Steyn’s song of the week: ‘Buttons and Bows’

Steyn’s song of the week: ‘Buttons and Bows’ February 27, 2007


Growing up, my favorite Bob Hope movie by far was Son of Paleface (1952) — which, as I discovered years later, was directed by Frank Tashlin, a former animator at Looney Toons.

I wasn’t too surprised when I found out about that. The film is sort of a sequel to The Paleface (1948), but it’s also something of a lampoon of the earlier film, and of westerns in general. The first film was a straightforward comedy that happens to be set in the wild wild west, but the second film is an out-and-out spoof of the genre, and indeed of the very nature of filmmaking itself, with animated and pseudo-animated sight gags, star turns by Roy Rogers and his horse Trigger, a cameo by Cecil B. DeMille, various gimmicks that break the fourth wall, and — in the scene depicted above — a parody of the song that made the first film famous.
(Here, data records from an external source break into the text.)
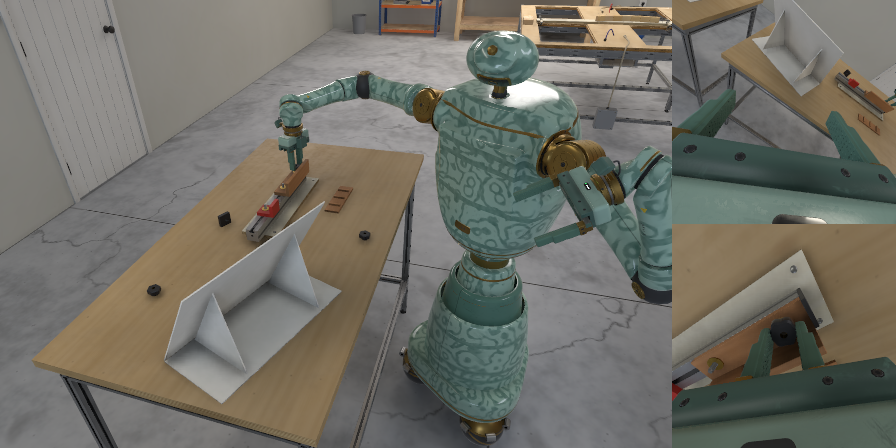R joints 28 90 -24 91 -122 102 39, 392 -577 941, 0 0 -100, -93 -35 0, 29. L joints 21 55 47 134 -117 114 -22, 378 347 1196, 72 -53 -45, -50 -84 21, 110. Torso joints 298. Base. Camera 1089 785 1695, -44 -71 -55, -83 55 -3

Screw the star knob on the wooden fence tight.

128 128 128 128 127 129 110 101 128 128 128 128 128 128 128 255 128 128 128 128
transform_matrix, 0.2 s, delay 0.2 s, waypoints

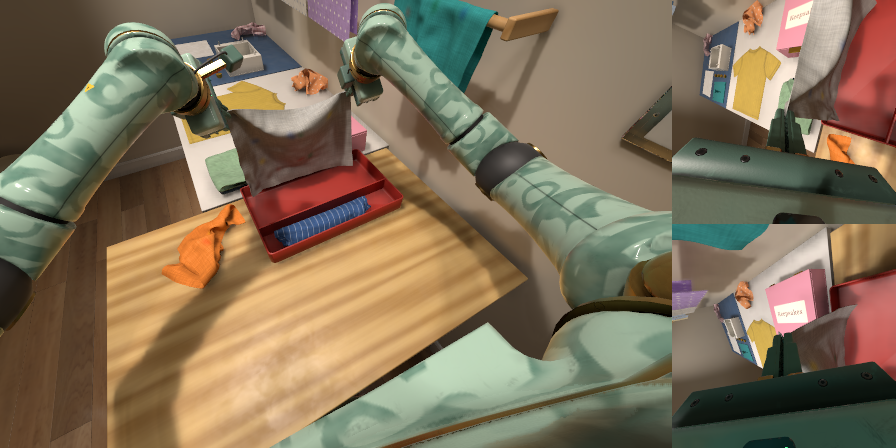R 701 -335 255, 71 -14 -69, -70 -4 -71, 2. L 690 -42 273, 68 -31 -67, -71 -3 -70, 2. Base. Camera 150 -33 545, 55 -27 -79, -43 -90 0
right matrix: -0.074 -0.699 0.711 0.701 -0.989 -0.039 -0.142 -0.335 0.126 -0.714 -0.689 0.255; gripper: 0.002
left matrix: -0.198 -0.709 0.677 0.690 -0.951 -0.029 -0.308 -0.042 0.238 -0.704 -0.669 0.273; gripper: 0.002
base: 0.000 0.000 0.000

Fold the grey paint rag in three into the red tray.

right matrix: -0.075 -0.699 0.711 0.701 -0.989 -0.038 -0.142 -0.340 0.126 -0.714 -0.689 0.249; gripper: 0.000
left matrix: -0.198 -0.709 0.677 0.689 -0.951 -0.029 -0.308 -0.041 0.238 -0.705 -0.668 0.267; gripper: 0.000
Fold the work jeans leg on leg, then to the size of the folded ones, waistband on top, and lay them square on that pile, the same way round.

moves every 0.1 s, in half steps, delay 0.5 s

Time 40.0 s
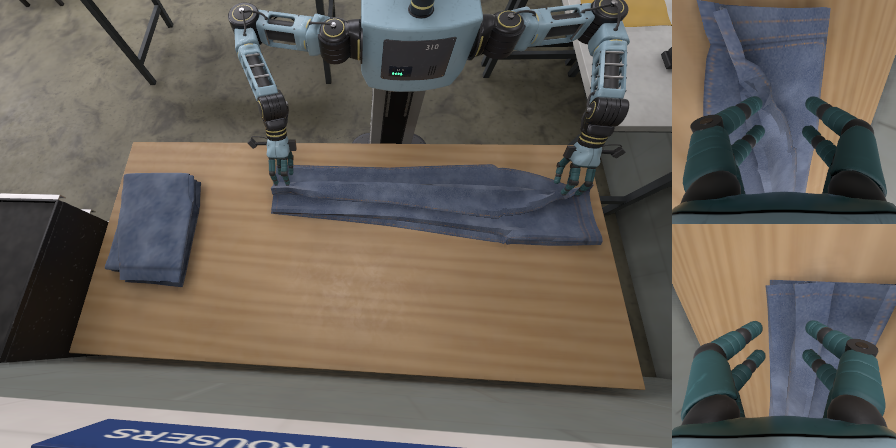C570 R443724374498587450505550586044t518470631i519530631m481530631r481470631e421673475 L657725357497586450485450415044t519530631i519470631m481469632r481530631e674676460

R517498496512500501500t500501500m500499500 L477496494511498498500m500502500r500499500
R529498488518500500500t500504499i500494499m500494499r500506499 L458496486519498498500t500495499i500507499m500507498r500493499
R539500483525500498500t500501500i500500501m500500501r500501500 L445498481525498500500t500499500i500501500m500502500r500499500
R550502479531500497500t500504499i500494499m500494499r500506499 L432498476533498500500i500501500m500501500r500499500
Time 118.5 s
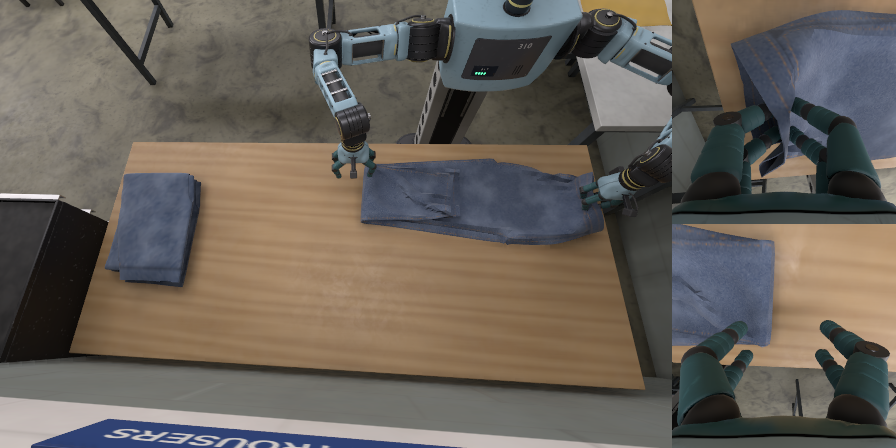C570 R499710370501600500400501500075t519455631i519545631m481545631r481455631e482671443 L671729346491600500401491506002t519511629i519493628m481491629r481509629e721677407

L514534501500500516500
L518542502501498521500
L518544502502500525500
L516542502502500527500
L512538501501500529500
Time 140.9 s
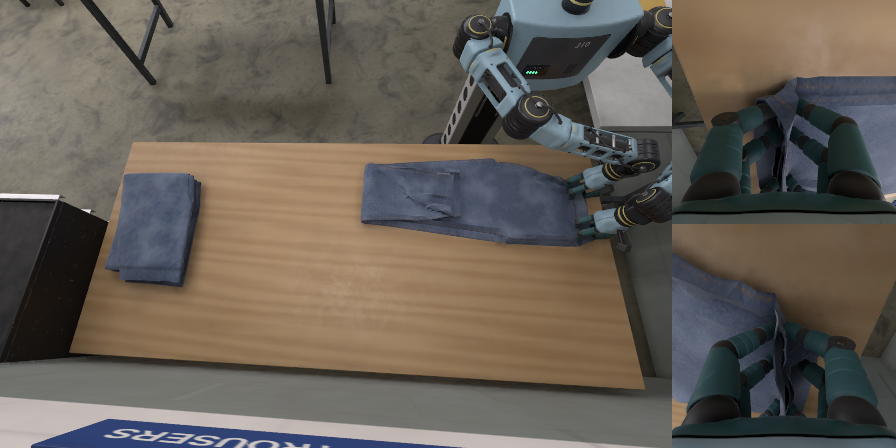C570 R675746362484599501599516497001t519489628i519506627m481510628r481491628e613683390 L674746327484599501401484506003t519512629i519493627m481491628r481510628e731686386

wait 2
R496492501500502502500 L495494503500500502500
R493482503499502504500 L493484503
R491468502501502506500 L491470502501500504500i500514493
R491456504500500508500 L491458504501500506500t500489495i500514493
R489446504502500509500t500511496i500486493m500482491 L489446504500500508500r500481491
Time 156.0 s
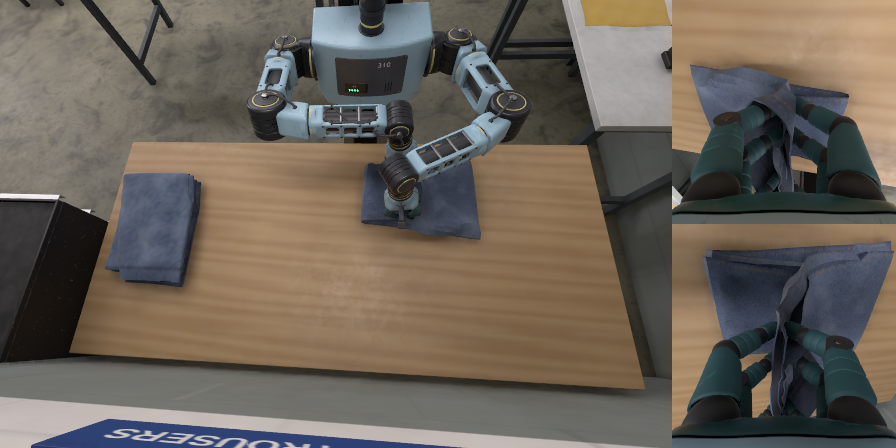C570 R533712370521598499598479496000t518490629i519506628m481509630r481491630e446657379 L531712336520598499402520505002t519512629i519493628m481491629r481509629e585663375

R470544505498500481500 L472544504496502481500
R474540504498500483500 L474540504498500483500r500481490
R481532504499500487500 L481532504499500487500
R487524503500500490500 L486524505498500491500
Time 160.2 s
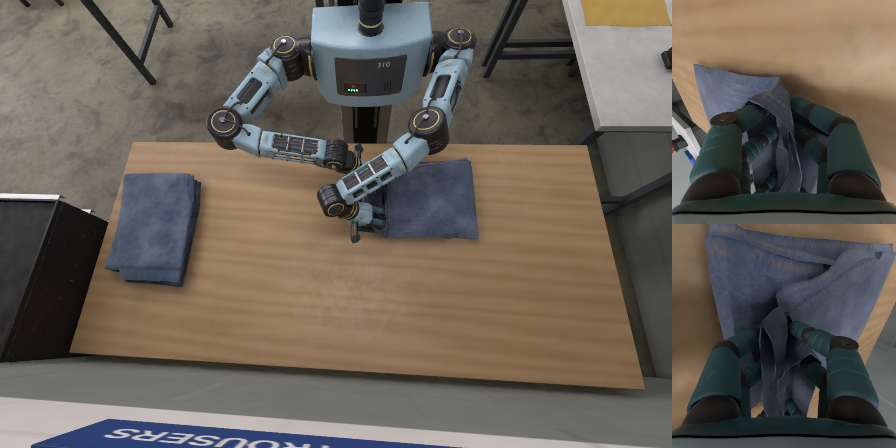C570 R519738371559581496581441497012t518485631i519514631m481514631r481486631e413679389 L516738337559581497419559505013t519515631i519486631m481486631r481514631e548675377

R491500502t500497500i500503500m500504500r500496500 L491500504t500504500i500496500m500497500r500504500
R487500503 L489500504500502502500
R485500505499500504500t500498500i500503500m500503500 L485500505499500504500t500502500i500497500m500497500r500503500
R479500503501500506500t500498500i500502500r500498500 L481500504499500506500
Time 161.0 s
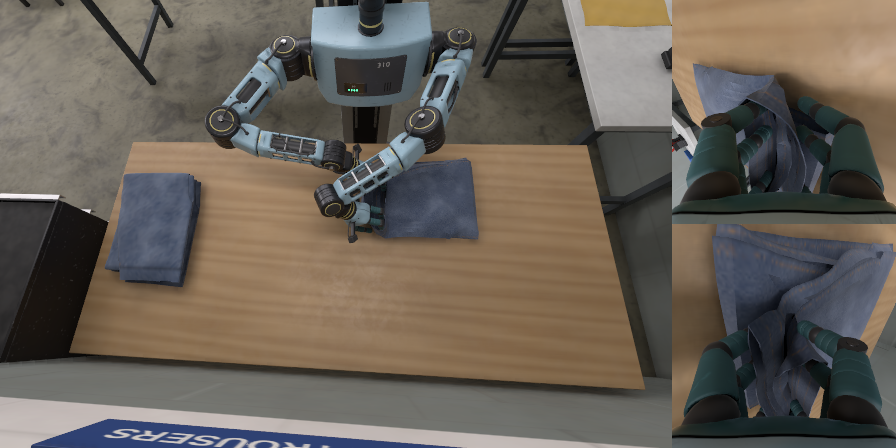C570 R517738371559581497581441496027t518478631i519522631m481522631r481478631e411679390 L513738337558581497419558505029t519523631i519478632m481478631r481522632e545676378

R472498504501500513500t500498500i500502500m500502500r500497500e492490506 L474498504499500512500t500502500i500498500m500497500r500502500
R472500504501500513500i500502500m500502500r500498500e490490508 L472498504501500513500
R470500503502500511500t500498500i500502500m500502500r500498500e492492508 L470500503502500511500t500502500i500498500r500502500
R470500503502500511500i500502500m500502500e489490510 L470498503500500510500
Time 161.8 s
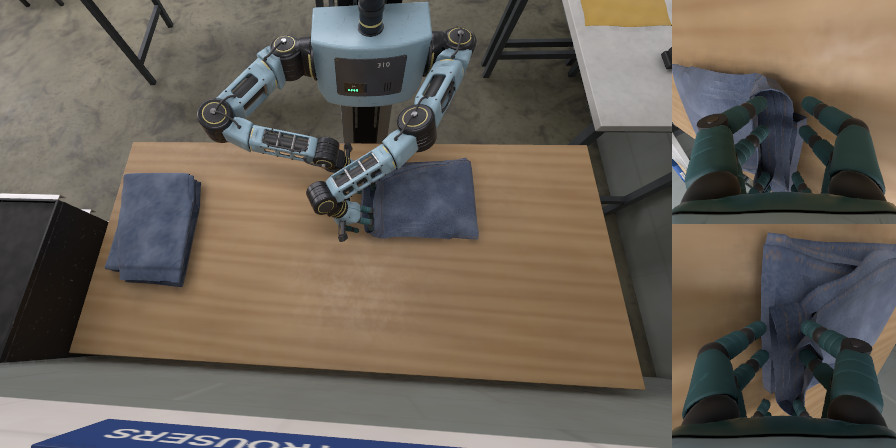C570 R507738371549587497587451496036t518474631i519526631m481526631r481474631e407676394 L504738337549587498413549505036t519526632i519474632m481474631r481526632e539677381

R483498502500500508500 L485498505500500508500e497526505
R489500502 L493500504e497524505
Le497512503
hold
The song in question won the Oscar for Best Song in 1948, and one of its composers — lyricist Ray Evans — died recently, so the combination of obituary and the past weekend’s Oscars prompted Mark Steyn to devote this week’s ‘Song of the Week‘ column to ‘Buttons and Bows’, and I love some of his insights, e.g.:

So instead of pondering the thin gruel of this year’s nominees let’s turn, as promised a few days ago, to a multi-Oscared songwriter who died just a week and a half before this year’s show. Ray Evans and his partner Jay Livingston wrote three Academy Award winners (and another four nominees). “Que Sera, Sera” (Song Of The Week #17), and before that “Mona Lisa”, and before that their very first Oscar-winning song:

East is east
And west is west
And the wrong one I have chose
Let’s go where
They keep on wearin’
Those frills and flowers and Buttons And Bows
Rings and things and Buttons And Bows
. . .

The clippetty-cloppy rhythm was just right for the movie – Hope sings it in a covered wagon, and the song alludes directly to his predicament:

My bones denounce
The buckboard bounce…

You can hear the buckboard in the tune. It’s a simple song, but written in the jaunty buckboard bounce of a wagon rumbling westward across a bumpy trail and strung around an Americanized take on “East is east, and west is west, and ne’er the twain…” Hope likes his gals citified and refined, not in chaps and buckskin. “Buttons And Bows” is a “bouncy lament” (in Stanley Green’s phrase), which is perfect for a western number that’s anti-western. There used to be a whole bunch of those – “Way Out West,” wrote Rodgers and Hart, “where seldom is heard an intelligent word”. But “Buttons And Bows” isn’t about snobbery. It’s a man pining for femininity. If you pick up the CD he made with Michael Feinstein right at the end of his life, you can hear Jay Livingston giving a marvelously heartfelt rendition of the verse:

A western ranch
Is just a branch
Of Nowhere Junction to me
Give me the city
Where living’s pretty
And the gals wear fi-ne-reee
. . .

It was so big they reprised it in Son Of Paleface, with Hope as Painless Potter’s son and Jane Russell squeezed into the kind of get-up he wanted her in all along. When she descends the staircase of the saloon shoehorned into a scarlet bodice, steam begins to rise from Bob’s pipe. Standing alongside, Roy Rogers is completely unmoved. “What’s the matter?” asks Hope. “Don’t you like girls?”

“I’ll stick to horses, mister,” says Rogers – which more or less confirms Hope’s general view of the neighborhood:

Don’t bury me
In this prairie
Take me where the cement grows…

The song put in a third appearance at Paramount – in Billy Wilder’s Sunset Boulevard. William Holden sneaks out of Gloria Swanson’s mausoleum and heads off to a party with all the young movie crowd. Livingston and Evans are in there, seated at the piano and playing “Buttons And Bows”. They’d written another number for the scene, “The Paramount Don’t Want Me Blues”, but Paramount thought it was too in. . . .

The close of the lyric has one of my all-time favorite couplets from the entire American songbook:

Gimme eastern trimmin’
Where women are women
In high silk hose
And peek-a-boo clothes
And French perfume
That rocks the room
And I’m all yours in Buttons And Bows…

“French perfume that rocks the room”: lovely example of how one word (“rocks”) can freshen up even the most familiar image. Ray Evans did that in his songs for half a century. Rest in peace.

It’s funny, BTW, that this song should have popped up in both Son of Paleface and Sunset Boulevard (1950), since both films have cameos by Cecil B. DeMille in common, too!